19.9.03

O justiceiro do jornalismo

Ah! Agora que até nesta página há uma ligação directa para o famoso "muito mentiroso", eis que surge a discussão sobre se devemos ou não dar atenção a uma coisa anónima.

Tal como o Miguel, julgo que não se deve dar atenção a atoardas. Lembro-me que as ciganas do Parque Eduardo VII, como não me convenciam a que as deixasse ler-me a sina, diziam que ia morrer logo ali na passadeira. Atoardas e anónimas, porque nunca soube o nome das senhoras.

O blogue em causa, no entanto, levanta outros problemas, julgo, que são os seguintes:

1) Enquanto os textos chegavam às redacções em cartas anónimas, eram apenas de consumo jornalístico e de uma pequena clique que anda a ver se descobre a «verdade». Era um entre milhares de textos, documentos, processos, recibos estranhos, fotocópias passadas à socapa nas noites de Lisboa ou bares esconsos de hotel. Quem anda nisto sabe como estas coisas se passam e o seu dever é, sempre, olhar para os papeis, desconfiar e, se assim se justificar, investigar.

2) Quando o texto se torna público através da internet, e por causa do seu conteúdo, há uma expectativa óbvia: será que os visados vão responder? Apresentar queixa crime? Será que o Procurador Geral da República vai tomar medidas. Espante-se: nada acontece. O dono da PJ vem dizer que nada faz e a PGR fica na mesma. Então, coloca-se a segunda questão: será o texto tão mentiroso que ninguém lhe liga (os números e a própria investigação jornalistica desmentem esta hipótese em pontos concretos desse texto) ou há fundo de verdade e qualquer queixa pode ser prejudicial para os próprios queixosos.

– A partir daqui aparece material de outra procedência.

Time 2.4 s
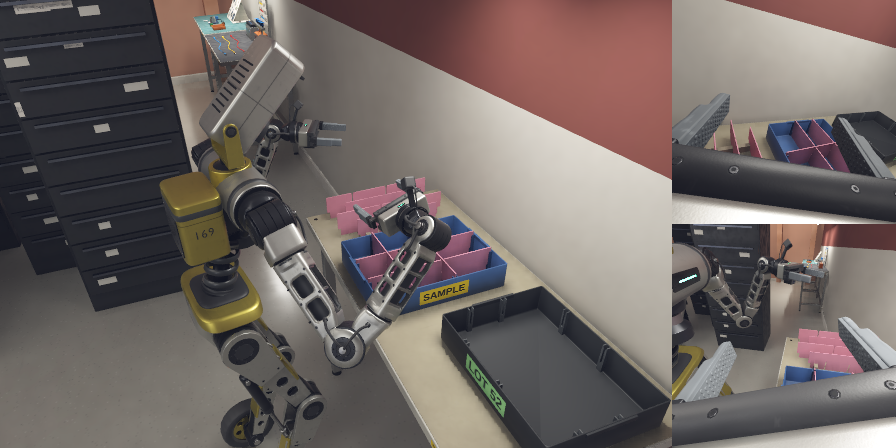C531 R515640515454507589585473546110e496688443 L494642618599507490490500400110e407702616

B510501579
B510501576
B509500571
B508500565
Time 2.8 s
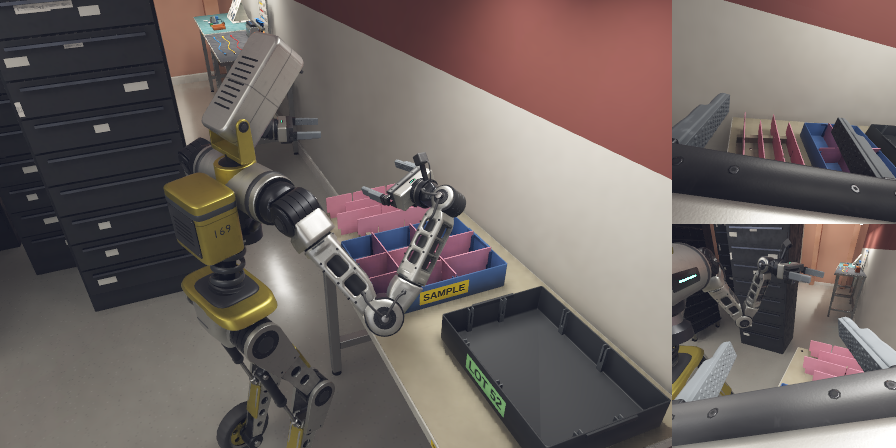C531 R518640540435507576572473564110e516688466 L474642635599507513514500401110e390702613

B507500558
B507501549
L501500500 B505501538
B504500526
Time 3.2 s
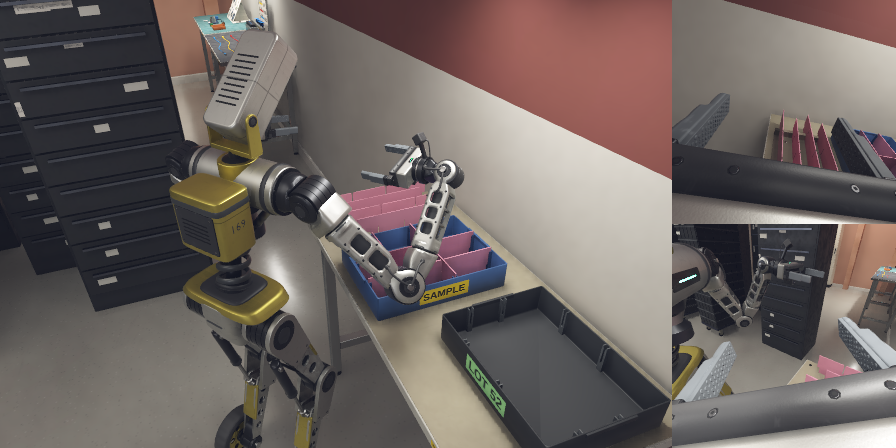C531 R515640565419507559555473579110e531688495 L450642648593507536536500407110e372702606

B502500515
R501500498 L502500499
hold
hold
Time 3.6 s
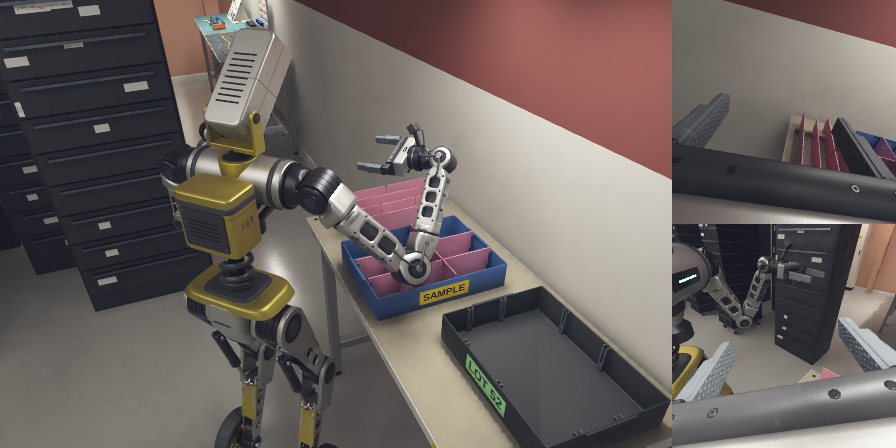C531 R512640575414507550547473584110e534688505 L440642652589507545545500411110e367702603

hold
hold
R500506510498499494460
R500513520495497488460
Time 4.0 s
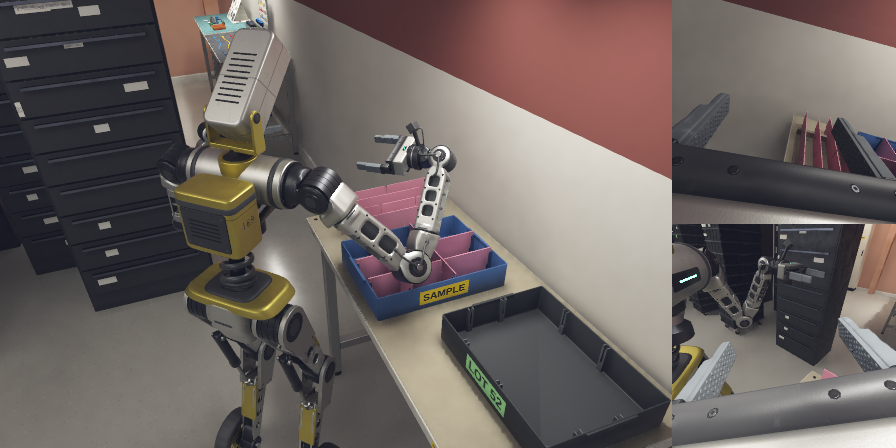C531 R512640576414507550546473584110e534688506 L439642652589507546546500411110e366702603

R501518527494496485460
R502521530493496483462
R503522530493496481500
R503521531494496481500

3) Ávidos de notícias da Casa Pia, os jornalistas seduzem-se como o peixe pelo isco e, infantil e perguiçosamente, mordem-no. Uma semana depois três jornais referem o blog. Duas semanas depois uma televisão publicita-o a milhões de pessoas. Sempre com o mesmo gesto que os putos fazem perante filmes de terror: tapam a cara com a mão, mas abrem os dedos.

4) O MuitoMentiroso é, de facto, mentiroso. Porque se há questões que levanta que são preocupantes, há outras - quer nos textos corridos quer nas perguntas - que são falsificações bem conhecidas de quem investiga o caso.

5) Para provar tudo isto, saibam que um novo texto, chamado «O Polvo, continuação», anda nas redacções há duas semanas e é oriundo do mesmo GOVD, o tal alegado grupo que rema contra a maré. Mas ainda não apareceu no blog. Mas muitos jornalistas, investigadores e cromos de Portugal já o trazem bem junto ao corpito.

Conclusão: uma denúncia anónima merece ser investigada, está na lei. Uma imbecilidade anónima, sem provas e só com lama para atirar deve ser ignorada. Não lembra que o «Avante!», ainda clandestino, tenha sido um jornal de atoardas. Por exemplo.